You can go further: to avoid one EC multiplication per pair, the (x, y) pairs can themselves be encoded in polynomial commitments, and the multi-opening would turn into an equivalence proof: P(X(i)) = Y(i) (you can use standard PLONK tricks to prove this is true across a range), and then those polynomial commitments would simultaneously be part of a PLONK proof.

[discussion reduce mode]

Maybe I’m looking at things from a different angle. I’m mainly concerned about gas costs for users, and secondarily, for the coordinator. This is after all what the batch deposit technique is meant to address.

In MACI, we need to prove things about each leaf in the balance tree in ZK. i.e in the balance tree (aka the message tree in MACI nomenclature), each leaf may or may not modify the state tree depending on its decrypted contents (e.g. a message leaf is an encrypted command which may change a user’s public key). Since we want to ensure that the coordinator processes each message in the correct order, our Groth16 snark has to prove each leaf’s membership and position in the message tree.

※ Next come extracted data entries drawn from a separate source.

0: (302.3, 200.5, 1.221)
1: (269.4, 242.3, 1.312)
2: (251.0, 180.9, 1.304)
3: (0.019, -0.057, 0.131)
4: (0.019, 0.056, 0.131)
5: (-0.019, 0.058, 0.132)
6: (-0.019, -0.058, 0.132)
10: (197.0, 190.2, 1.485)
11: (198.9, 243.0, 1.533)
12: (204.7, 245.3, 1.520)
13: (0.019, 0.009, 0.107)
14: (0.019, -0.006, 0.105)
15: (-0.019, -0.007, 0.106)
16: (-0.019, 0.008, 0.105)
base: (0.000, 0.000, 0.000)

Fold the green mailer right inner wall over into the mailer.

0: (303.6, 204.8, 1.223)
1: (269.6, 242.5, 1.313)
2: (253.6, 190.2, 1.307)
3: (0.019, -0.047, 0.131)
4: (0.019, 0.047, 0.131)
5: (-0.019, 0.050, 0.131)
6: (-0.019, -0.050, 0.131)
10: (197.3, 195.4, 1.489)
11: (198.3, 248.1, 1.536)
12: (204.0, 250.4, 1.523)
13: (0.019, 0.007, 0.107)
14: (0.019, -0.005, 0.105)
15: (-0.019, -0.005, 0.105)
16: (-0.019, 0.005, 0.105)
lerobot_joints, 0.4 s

This already costs several hundred thousand gas. If we perform a Kate multi-proof that’ll add at least another 193k gas (the bulk of which is for the pairing check precompile).

If/when we move to PLONK (contingent on dev tooling), could we avoid this extra cost?

[discussion expand mode]

In the short term, without PLONK, perhaps there are benefits to using a Kate commitment in BabyJub so we can verify a Kate commitment or a Kate verkle tree inside our Groth16 snark.

  1. Each user who deposits into a deposit queue only pays to store 32 bytes.
  2. Once the deposit queue is full, the coordinator accumulates then into a Kate commitment, which should be cheap. To Kate-commit to 16 values, for instance, costs 223454 gas, which is a great improvement over a Poseidon binary Merkle tree, which needs 797835 gas to commit 16 values. This way, both users and coordinators save gas.
  3. To construct the final balance tree, the coordinator would also use Kate commitments, resulting in a Verkle tree. Since we can commit to more values at a lower gas cost, we can have a much larger tree capacity.
  4. When we process the balance tree (aka the message tree), we check the membership and position of each message inside the snark, and proceed as usual.

Perhaps we could use Verkle trees (Merkle trees that use Kate commitments as the hash function instead of Poseidon/MiMC).

KZG10 commitments require pairings; BabyJubJub is not a pairing-friendly curve

Ahh, totally missed this. Thank you!

2 Likes

It’s possible to save even more gas with this technique. The hash function for the subtrees can be SHA256, which is cheap in the EVM. The rest of the tree (from the subtree depth to the root) can be hashed with Poseidon.

The tradeoff is that any snark circuits will increase in size by around 90k constraints per subtree level. To put this into perspective, Tornado Cash’s withdraw circuit has 28271 constraints. As such, this approach only makes sense for use cases like MACI where the prover may not mind (roughly) doubling or even tripling their proving time.

It seems that if the same address makes two deposit operations, it will result in two nodes on the Merkle tree, how to solve this problem?